Osler T, Baker S P, Long W
Department of Surgery, University of Vermont, Burlington 05405, USA.
J Trauma. 1997 Dec;43(6):922-5; discussion 925-6. doi: 10.1097/00005373-199712000-00009.
The Injury Severity Score (ISS) has served as the standard summary measure of anatomic injury for more than 20 years. Nevertheless, the ISS has an idiosyncrasy that both impairs its predictive power and complicates its calculation. We present here a simple modification of the ISS called the New Injury Severity Score (NISS), which significantly outperforms the venerable but dated ISS as a predictor of mortality.
Retrospective calculation of NISS and comparison of NISS with prospectively calculated ISS.
The NISS is defined as the sum of the squares of the Abbreviated Injury Scale scores of each of a patient's three most severe Abbreviated Injury Scale injuries regardless of the body region in which they occur. NISS values were calculated for every patient in two large independent data sets: 3,136 patients treated during a 4-year period at the American College of Surgeons' Level I trauma center in Albuquerque, New Mexico, and 3,449 patients treated during a 4-year period at the American College of Surgeons' Level I trauma center at the Emanuel Hospital in Portland, Oregon. The power of NISS to predict mortality was then compared with previously calculated ISS values for the same patients in each of the two data sets.
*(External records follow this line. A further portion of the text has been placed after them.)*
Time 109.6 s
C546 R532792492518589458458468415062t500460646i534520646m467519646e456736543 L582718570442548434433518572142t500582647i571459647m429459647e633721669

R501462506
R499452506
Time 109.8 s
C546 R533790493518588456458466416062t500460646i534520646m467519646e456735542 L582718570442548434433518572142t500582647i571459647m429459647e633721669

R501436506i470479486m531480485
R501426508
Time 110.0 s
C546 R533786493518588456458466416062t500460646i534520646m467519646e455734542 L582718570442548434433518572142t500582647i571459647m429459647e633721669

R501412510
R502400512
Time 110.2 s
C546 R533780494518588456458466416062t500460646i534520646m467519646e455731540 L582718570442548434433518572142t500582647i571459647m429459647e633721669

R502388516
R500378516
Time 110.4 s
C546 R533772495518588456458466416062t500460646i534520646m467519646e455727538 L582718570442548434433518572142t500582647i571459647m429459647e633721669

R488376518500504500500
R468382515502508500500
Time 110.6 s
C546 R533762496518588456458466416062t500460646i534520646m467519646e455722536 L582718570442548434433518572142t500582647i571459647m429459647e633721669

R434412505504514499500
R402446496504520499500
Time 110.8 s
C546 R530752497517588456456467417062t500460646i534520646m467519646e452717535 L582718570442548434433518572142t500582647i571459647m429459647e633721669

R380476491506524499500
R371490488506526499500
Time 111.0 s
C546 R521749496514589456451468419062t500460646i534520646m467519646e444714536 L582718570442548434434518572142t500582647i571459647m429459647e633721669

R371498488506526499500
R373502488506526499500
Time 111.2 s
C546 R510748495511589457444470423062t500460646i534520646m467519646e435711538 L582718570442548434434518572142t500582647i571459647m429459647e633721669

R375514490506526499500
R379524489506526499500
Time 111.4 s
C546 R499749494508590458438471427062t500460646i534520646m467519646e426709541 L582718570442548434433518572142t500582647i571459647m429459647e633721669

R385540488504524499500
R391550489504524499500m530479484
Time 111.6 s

We find that NISS is not only simple to calculate but more predictive of survival as well (Albuquerque: receiver operating characteristic (ROC) ISS = 0.869, ROC NISS = 0.896, p < 0.001; Portland: ROC ISS = 0.896, ROC NISS = 0.907,p < 0.004). Moreover, NISS provides a better fit throughout its entire range of prediction (Hosmer Lemeshow statistic for Albuquerque ISS = 29.12, NISS = 8.88; Hosmer Lemeshow statistic for Portland ISS = 83.48, NISS = 19.86).
NISS should replace ISS as the standard summary measure of human trauma.
损伤严重度评分(ISS)作为解剖损伤的标准汇总测量指标已应用超过20年。然而,ISS存在一个特性,既损害其预测能力又使计算复杂化。我们在此提出一种对ISS的简单修改,称为新损伤严重度评分(NISS),作为死亡率预测指标,它显著优于备受尊崇但已过时的ISS。
回顾性计算NISS,并将NISS与前瞻性计算的ISS进行比较。
NISS定义为患者最严重的三处简明损伤定级(AIS)损伤的AIS评分平方之和,无论损伤发生在身体哪个部位。在两个大型独立数据集里为每位患者计算NISS值:一个数据集是新墨西哥州阿尔伯克基市美国外科医师学会一级创伤中心在4年期间治疗的3136例患者,另一个数据集是俄勒冈州波特兰市伊曼纽尔医院美国外科医师学会一级创伤中心在4年期间治疗的3449例患者。然后将两个数据集中相同患者的NISS预测死亡率的能力与先前计算的ISS值进行比较。
我们发现NISS不仅计算简单,而且对生存的预测性更强(阿尔伯克基市:受试者工作特征曲线(ROC)下ISS = 0.869,ROC下NISS = 0.896,p < 0.001;波特兰市:ROC下ISS = 0.896,ROC下NISS = 0.907,p < 0.004)。此外,NISS在其整个预测范围内拟合度更好(阿尔伯克基市ISS的霍斯默 - 莱梅肖统计量 = 29.12,NISS = 8.88;波特兰市ISS的霍斯默 - 莱梅肖统计量 = 83.48,NISS = 19.86)。
NISS应取代ISS作为人类创伤的标准汇总测量指标。